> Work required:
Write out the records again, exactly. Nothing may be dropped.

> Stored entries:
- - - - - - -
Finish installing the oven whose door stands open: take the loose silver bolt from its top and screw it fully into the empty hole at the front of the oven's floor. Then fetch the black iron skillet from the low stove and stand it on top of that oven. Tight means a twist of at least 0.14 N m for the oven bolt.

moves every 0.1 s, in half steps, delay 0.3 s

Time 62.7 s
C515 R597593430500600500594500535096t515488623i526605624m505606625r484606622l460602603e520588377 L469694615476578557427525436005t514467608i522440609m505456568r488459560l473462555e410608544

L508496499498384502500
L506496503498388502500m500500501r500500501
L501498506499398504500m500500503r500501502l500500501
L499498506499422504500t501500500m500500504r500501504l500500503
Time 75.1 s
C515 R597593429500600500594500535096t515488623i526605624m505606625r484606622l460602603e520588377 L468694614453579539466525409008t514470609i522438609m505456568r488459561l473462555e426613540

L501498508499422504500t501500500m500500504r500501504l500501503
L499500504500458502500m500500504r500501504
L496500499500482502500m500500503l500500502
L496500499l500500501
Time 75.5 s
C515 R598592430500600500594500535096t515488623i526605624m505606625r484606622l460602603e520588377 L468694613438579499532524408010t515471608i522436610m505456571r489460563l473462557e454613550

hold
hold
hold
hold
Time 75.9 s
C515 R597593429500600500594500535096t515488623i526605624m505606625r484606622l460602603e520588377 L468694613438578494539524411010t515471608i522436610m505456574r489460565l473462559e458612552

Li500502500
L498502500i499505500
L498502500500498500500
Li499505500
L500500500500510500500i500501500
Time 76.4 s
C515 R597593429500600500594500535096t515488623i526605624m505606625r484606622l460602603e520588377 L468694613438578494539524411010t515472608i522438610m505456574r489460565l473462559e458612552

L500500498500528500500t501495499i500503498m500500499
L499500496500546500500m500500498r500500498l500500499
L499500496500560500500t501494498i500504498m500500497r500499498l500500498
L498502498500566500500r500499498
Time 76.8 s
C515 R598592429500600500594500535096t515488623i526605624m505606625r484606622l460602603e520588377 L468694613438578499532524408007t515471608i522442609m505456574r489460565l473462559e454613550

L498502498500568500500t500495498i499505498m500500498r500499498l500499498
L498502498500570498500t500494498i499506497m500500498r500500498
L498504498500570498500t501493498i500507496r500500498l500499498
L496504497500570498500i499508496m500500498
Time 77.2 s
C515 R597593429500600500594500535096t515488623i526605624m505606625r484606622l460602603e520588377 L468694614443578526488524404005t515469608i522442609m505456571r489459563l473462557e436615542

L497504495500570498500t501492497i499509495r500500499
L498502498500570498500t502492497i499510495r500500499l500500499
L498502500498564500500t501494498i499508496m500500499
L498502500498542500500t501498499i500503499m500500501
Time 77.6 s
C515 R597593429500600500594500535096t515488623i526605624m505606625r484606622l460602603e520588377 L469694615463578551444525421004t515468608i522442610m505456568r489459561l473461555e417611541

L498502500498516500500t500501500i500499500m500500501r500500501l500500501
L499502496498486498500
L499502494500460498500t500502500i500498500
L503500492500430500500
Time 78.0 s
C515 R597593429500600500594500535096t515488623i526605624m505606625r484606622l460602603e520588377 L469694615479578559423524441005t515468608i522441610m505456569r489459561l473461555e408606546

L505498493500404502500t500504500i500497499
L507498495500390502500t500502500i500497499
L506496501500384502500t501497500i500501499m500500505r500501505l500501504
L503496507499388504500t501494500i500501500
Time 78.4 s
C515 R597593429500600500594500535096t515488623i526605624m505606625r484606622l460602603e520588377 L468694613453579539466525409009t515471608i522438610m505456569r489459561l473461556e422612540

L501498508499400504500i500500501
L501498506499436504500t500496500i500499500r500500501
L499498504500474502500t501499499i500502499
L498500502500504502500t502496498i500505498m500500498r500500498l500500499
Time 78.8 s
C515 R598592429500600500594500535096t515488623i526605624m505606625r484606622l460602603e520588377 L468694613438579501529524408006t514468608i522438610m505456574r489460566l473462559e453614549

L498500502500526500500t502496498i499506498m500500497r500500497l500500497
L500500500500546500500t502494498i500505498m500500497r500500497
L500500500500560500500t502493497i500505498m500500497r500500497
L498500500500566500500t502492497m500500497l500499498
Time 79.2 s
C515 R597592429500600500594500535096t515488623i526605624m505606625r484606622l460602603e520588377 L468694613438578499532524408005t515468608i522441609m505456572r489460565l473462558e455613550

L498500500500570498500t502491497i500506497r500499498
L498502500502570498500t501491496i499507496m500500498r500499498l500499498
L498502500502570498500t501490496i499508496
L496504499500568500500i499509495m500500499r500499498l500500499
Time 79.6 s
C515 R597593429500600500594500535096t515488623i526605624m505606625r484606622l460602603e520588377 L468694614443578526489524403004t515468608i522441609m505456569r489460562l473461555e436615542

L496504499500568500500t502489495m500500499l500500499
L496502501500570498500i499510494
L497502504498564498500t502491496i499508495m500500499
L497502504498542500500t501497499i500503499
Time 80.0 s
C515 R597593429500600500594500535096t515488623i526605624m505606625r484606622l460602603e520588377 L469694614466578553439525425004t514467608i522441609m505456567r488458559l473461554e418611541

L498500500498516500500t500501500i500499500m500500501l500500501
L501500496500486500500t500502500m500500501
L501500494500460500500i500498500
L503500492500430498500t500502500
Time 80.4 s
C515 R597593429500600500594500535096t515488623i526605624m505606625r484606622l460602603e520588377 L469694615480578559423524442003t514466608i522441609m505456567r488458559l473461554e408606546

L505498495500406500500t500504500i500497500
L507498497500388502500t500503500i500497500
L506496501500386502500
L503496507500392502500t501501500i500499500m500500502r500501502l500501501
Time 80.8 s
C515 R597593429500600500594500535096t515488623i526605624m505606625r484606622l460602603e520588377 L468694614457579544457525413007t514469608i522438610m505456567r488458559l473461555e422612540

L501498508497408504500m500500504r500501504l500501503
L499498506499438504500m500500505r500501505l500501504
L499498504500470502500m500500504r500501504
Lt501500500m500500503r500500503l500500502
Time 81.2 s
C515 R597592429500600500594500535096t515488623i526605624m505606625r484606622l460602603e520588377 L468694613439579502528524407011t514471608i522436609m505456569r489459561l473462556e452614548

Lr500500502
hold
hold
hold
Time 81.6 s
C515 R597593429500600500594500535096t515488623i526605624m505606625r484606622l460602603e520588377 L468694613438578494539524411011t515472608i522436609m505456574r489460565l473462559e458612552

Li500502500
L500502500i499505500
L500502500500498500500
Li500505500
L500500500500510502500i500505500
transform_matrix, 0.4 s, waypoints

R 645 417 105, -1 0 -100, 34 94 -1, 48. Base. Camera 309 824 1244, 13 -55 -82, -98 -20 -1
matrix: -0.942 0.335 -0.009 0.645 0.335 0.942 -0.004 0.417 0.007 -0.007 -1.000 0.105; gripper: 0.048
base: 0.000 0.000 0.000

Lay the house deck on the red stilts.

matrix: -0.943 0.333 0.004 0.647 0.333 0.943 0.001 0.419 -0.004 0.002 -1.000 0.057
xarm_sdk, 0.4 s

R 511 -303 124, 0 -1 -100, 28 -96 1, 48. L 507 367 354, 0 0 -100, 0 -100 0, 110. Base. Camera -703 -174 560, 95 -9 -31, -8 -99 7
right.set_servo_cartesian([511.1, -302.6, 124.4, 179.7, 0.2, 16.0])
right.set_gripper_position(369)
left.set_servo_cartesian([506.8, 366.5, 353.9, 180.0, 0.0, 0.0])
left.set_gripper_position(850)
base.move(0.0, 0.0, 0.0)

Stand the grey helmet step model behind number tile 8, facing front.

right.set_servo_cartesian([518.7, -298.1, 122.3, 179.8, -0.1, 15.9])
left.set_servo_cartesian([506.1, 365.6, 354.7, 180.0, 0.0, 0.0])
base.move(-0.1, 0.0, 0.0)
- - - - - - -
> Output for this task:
Finish installing the oven whose door stands open: take the loose silver bolt from its top and screw it fully into the empty hole at the front of the oven's floor. Then fetch the black iron skillet from the low stove and stand it on top of that oven. Tight means a twist of at least 0.14 N m for the oven bolt.

moves every 0.1 s, in half steps, delay 0.3 s

Time 62.7 s
C515 R597593430500600500594500535096t515488623i526605624m505606625r484606622l460602603e520588377 L469694615476578557427525436005t514467608i522440609m505456568r488459560l473462555e410608544

L508496499498384502500
L506496503498388502500m500500501r500500501
L501498506499398504500m500500503r500501502l500500501
L499498506499422504500t501500500m500500504r500501504l500500503
Time 75.1 s
C515 R597593429500600500594500535096t515488623i526605624m505606625r484606622l460602603e520588377 L468694614453579539466525409008t514470609i522438609m505456568r488459561l473462555e426613540

L501498508499422504500t501500500m500500504r500501504l500501503
L499500504500458502500m500500504r500501504
L496500499500482502500m500500503l500500502
L496500499l500500501
Time 75.5 s
C515 R598592430500600500594500535096t515488623i526605624m505606625r484606622l460602603e520588377 L468694613438579499532524408010t515471608i522436610m505456571r489460563l473462557e454613550

hold
hold
hold
hold
Time 75.9 s
C515 R597593429500600500594500535096t515488623i526605624m505606625r484606622l460602603e520588377 L468694613438578494539524411010t515471608i522436610m505456574r489460565l473462559e458612552

Li500502500
L498502500i499505500
L498502500500498500500
Li499505500
L500500500500510500500i500501500
Time 76.4 s
C515 R597593429500600500594500535096t515488623i526605624m505606625r484606622l460602603e520588377 L468694613438578494539524411010t515472608i522438610m505456574r489460565l473462559e458612552

L500500498500528500500t501495499i500503498m500500499
L499500496500546500500m500500498r500500498l500500499
L499500496500560500500t501494498i500504498m500500497r500499498l500500498
L498502498500566500500r500499498
Time 76.8 s
C515 R598592429500600500594500535096t515488623i526605624m505606625r484606622l460602603e520588377 L468694613438578499532524408007t515471608i522442609m505456574r489460565l473462559e454613550

L498502498500568500500t500495498i499505498m500500498r500499498l500499498
L498502498500570498500t500494498i499506497m500500498r500500498
L498504498500570498500t501493498i500507496r500500498l500499498
L496504497500570498500i499508496m500500498
Time 77.2 s
C515 R597593429500600500594500535096t515488623i526605624m505606625r484606622l460602603e520588377 L468694614443578526488524404005t515469608i522442609m505456571r489459563l473462557e436615542

L497504495500570498500t501492497i499509495r500500499
L498502498500570498500t502492497i499510495r500500499l500500499
L498502500498564500500t501494498i499508496m500500499
L498502500498542500500t501498499i500503499m500500501
Time 77.6 s
C515 R597593429500600500594500535096t515488623i526605624m505606625r484606622l460602603e520588377 L469694615463578551444525421004t515468608i522442610m505456568r489459561l473461555e417611541

L498502500498516500500t500501500i500499500m500500501r500500501l500500501
L499502496498486498500
L499502494500460498500t500502500i500498500
L503500492500430500500
Time 78.0 s
C515 R597593429500600500594500535096t515488623i526605624m505606625r484606622l460602603e520588377 L469694615479578559423524441005t515468608i522441610m505456569r489459561l473461555e408606546

L505498493500404502500t500504500i500497499
L507498495500390502500t500502500i500497499
L506496501500384502500t501497500i500501499m500500505r500501505l500501504
L503496507499388504500t501494500i500501500
Time 78.4 s
C515 R597593429500600500594500535096t515488623i526605624m505606625r484606622l460602603e520588377 L468694613453579539466525409009t515471608i522438610m505456569r489459561l473461556e422612540

L501498508499400504500i500500501
L501498506499436504500t500496500i500499500r500500501
L499498504500474502500t501499499i500502499
L498500502500504502500t502496498i500505498m500500498r500500498l500500499
Time 78.8 s
C515 R598592429500600500594500535096t515488623i526605624m505606625r484606622l460602603e520588377 L468694613438579501529524408006t514468608i522438610m505456574r489460566l473462559e453614549

L498500502500526500500t502496498i499506498m500500497r500500497l500500497
L500500500500546500500t502494498i500505498m500500497r500500497
L500500500500560500500t502493497i500505498m500500497r500500497
L498500500500566500500t502492497m500500497l500499498
Time 79.2 s
C515 R597592429500600500594500535096t515488623i526605624m505606625r484606622l460602603e520588377 L468694613438578499532524408005t515468608i522441609m505456572r489460565l473462558e455613550

L498500500500570498500t502491497i500506497r500499498
L498502500502570498500t501491496i499507496m500500498r500499498l500499498
L498502500502570498500t501490496i499508496
L496504499500568500500i499509495m500500499r500499498l500500499
Time 79.6 s
C515 R597593429500600500594500535096t515488623i526605624m505606625r484606622l460602603e520588377 L468694614443578526489524403004t515468608i522441609m505456569r489460562l473461555e436615542

L496504499500568500500t502489495m500500499l500500499
L496502501500570498500i499510494
L497502504498564498500t502491496i499508495m500500499
L497502504498542500500t501497499i500503499
Time 80.0 s
C515 R597593429500600500594500535096t515488623i526605624m505606625r484606622l460602603e520588377 L469694614466578553439525425004t514467608i522441609m505456567r488458559l473461554e418611541

L498500500498516500500t500501500i500499500m500500501l500500501
L501500496500486500500t500502500m500500501
L501500494500460500500i500498500
L503500492500430498500t500502500
Time 80.4 s
C515 R597593429500600500594500535096t515488623i526605624m505606625r484606622l460602603e520588377 L469694615480578559423524442003t514466608i522441609m505456567r488458559l473461554e408606546

L505498495500406500500t500504500i500497500
L507498497500388502500t500503500i500497500
L506496501500386502500
L503496507500392502500t501501500i500499500m500500502r500501502l500501501
Time 80.8 s
C515 R597593429500600500594500535096t515488623i526605624m505606625r484606622l460602603e520588377 L468694614457579544457525413007t514469608i522438610m505456567r488458559l473461555e422612540

L501498508497408504500m500500504r500501504l500501503
L499498506499438504500m500500505r500501505l500501504
L499498504500470502500m500500504r500501504
Lt501500500m500500503r500500503l500500502
Time 81.2 s
C515 R597592429500600500594500535096t515488623i526605624m505606625r484606622l460602603e520588377 L468694613439579502528524407011t514471608i522436609m505456569r489459561l473462556e452614548

Lr500500502
hold
hold
hold
Time 81.6 s
C515 R597593429500600500594500535096t515488623i526605624m505606625r484606622l460602603e520588377 L468694613438578494539524411011t515472608i522436609m505456574r489460565l473462559e458612552

Li500502500
L500502500i499505500
L500502500500498500500
Li500505500
L500500500500510502500i500505500
transform_matrix, 0.4 s, waypoints

R 645 417 105, -1 0 -100, 34 94 -1, 48. Base. Camera 309 824 1244, 13 -55 -82, -98 -20 -1
matrix: -0.942 0.335 -0.009 0.645 0.335 0.942 -0.004 0.417 0.007 -0.007 -1.000 0.105; gripper: 0.048
base: 0.000 0.000 0.000

Lay the house deck on the red stilts.

matrix: -0.943 0.333 0.004 0.647 0.333 0.943 0.001 0.419 -0.004 0.002 -1.000 0.057
xarm_sdk, 0.4 s

R 511 -303 124, 0 -1 -100, 28 -96 1, 48. L 507 367 354, 0 0 -100, 0 -100 0, 110. Base. Camera -703 -174 560, 95 -9 -31, -8 -99 7
right.set_servo_cartesian([511.1, -302.6, 124.4, 179.7, 0.2, 16.0])
right.set_gripper_position(369)
left.set_servo_cartesian([506.8, 366.5, 353.9, 180.0, 0.0, 0.0])
left.set_gripper_position(850)
base.move(0.0, 0.0, 0.0)

Stand the grey helmet step model behind number tile 8, facing front.

right.set_servo_cartesian([518.7, -298.1, 122.3, 179.8, -0.1, 15.9])
left.set_servo_cartesian([506.1, 365.6, 354.7, 180.0, 0.0, 0.0])
base.move(-0.1, 0.0, 0.0)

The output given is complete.